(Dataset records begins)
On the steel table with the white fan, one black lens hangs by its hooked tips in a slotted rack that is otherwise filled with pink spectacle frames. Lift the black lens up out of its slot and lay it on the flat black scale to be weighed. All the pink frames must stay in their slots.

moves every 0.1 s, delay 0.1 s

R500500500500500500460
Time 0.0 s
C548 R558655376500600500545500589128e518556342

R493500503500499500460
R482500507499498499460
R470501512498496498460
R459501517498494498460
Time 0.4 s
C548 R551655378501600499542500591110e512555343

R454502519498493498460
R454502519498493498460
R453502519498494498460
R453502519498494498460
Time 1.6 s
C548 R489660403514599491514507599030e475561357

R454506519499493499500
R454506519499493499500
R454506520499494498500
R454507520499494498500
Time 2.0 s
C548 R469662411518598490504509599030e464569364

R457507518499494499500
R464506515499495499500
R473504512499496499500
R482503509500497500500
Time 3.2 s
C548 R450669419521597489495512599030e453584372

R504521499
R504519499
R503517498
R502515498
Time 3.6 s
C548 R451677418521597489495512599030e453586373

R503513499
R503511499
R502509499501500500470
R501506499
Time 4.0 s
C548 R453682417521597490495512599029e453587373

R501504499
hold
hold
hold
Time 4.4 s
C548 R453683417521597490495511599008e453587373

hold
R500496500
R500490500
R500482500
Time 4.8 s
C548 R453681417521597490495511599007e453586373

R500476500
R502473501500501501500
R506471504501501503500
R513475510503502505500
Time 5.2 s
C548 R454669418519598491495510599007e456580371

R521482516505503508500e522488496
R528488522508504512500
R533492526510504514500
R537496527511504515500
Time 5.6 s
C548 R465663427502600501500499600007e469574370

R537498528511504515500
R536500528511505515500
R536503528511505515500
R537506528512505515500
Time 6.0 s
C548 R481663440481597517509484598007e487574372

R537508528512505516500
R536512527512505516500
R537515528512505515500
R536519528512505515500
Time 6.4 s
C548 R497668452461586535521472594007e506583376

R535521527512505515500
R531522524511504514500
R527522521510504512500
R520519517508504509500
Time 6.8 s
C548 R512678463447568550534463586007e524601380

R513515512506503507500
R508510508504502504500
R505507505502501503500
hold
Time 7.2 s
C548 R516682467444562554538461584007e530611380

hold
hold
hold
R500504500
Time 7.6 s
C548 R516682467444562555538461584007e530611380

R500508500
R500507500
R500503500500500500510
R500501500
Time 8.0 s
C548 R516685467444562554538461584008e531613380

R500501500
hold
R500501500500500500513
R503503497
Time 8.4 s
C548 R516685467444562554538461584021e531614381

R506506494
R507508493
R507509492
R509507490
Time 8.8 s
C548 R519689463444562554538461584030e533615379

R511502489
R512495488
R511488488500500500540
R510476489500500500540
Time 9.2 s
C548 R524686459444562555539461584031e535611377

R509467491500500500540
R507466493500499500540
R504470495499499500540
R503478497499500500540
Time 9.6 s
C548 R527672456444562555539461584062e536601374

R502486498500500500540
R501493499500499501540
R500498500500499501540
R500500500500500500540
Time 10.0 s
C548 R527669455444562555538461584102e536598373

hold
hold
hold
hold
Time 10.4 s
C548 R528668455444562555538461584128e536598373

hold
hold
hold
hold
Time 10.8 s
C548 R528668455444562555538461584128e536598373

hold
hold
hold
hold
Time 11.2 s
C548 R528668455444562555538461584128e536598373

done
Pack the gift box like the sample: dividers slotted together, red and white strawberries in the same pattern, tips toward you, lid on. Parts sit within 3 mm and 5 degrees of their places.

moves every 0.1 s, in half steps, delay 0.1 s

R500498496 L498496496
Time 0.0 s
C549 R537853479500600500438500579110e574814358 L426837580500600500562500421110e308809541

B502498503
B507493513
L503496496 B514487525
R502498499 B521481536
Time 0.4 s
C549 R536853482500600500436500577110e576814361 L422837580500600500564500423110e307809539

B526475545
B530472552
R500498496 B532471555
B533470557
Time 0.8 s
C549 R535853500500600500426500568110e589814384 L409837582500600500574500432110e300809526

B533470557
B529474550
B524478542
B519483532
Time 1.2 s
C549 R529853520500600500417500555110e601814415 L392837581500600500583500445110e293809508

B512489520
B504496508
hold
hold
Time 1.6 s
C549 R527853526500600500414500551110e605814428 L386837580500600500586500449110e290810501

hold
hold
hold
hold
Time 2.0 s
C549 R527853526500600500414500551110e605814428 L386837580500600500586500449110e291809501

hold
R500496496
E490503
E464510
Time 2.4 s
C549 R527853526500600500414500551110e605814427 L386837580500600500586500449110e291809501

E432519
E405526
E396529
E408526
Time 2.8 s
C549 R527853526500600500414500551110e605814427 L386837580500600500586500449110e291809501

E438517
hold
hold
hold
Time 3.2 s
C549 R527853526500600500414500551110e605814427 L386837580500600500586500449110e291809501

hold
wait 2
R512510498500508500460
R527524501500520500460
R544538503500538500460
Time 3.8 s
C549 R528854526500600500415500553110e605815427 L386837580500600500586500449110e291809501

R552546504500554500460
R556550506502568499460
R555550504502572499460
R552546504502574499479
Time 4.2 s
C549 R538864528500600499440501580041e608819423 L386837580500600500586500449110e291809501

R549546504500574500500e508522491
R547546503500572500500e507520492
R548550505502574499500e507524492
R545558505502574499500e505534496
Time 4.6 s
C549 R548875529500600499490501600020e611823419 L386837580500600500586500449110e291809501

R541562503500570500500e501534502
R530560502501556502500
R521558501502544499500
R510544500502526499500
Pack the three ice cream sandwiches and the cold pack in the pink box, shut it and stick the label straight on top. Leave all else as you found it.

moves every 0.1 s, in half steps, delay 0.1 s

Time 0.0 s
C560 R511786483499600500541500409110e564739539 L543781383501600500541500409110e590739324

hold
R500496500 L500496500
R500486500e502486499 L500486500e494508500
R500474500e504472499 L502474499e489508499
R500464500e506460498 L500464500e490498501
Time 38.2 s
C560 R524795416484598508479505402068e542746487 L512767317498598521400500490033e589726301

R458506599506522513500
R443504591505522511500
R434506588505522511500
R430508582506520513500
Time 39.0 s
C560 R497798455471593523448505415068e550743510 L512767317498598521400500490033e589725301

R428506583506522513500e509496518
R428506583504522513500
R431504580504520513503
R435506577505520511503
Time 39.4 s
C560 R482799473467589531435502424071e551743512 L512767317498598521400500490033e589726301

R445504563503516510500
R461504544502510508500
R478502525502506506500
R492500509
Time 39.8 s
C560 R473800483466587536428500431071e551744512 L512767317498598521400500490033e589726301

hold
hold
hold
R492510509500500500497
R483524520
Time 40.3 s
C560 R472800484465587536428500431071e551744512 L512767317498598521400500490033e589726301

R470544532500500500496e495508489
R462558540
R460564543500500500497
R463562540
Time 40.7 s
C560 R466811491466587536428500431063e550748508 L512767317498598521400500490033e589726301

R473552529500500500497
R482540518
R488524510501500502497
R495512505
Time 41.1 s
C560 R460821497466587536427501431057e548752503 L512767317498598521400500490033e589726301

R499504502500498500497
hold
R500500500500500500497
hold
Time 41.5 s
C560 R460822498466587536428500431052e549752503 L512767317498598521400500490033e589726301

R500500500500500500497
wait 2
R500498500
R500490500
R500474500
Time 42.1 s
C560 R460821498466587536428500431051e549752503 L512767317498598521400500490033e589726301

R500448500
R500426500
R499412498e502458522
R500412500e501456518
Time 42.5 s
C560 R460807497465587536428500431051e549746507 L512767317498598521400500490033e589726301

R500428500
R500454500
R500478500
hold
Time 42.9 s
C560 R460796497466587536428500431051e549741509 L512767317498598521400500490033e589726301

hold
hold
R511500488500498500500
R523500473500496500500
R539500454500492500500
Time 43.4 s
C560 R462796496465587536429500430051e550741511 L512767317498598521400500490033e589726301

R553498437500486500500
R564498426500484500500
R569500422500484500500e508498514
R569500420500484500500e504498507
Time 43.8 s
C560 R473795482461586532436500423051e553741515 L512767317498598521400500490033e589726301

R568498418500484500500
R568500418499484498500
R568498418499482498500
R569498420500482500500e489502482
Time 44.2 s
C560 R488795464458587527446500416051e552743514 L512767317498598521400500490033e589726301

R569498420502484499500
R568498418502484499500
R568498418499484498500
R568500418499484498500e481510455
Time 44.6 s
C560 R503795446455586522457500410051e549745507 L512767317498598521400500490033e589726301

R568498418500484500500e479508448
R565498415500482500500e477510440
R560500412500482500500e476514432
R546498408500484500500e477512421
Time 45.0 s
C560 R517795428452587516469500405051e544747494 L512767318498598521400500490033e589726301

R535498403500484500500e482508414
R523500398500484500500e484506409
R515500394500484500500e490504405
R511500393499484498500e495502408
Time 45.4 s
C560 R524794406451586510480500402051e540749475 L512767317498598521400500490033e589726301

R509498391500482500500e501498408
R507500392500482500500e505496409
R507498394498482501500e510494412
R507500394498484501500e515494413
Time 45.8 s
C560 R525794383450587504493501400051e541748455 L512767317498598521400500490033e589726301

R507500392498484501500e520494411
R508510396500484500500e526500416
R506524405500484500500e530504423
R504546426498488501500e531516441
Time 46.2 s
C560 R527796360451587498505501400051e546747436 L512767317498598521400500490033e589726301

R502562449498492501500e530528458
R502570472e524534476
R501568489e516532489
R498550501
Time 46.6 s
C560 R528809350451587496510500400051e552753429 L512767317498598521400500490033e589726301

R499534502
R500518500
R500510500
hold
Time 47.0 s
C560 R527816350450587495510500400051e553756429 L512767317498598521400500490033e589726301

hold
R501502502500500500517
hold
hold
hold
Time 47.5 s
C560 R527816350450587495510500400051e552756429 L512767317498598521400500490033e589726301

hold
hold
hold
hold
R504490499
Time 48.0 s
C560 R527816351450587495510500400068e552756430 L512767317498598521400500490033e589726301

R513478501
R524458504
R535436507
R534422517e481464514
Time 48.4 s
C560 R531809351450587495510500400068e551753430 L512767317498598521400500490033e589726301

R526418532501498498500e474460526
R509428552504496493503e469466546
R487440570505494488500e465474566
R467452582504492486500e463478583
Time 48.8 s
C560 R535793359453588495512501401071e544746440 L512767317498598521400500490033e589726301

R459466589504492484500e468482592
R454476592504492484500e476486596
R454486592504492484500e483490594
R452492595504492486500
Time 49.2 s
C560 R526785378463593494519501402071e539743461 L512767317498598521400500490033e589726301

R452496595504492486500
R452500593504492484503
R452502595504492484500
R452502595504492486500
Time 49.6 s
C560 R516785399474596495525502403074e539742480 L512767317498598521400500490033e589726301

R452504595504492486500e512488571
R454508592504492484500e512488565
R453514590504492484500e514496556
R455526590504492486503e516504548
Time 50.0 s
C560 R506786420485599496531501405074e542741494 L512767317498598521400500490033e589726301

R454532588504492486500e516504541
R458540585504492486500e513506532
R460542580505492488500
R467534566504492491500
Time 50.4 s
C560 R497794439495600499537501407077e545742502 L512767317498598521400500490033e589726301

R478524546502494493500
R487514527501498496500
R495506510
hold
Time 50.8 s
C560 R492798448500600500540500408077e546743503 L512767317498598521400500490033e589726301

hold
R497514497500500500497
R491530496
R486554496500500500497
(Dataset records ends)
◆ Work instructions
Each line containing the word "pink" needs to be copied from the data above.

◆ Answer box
On the steel table with the white fan, one black lens hangs by its hooked tips in a slotted rack that is otherwise filled with pink spectacle frames. Lift the black lens up out of its slot and lay it on the flat black scale to be weighed. All the pink frames must stay in their slots.
Pack the three ice cream sandwiches and the cold pack in the pink box, shut it and stick the label straight on top. Leave all else as you found it.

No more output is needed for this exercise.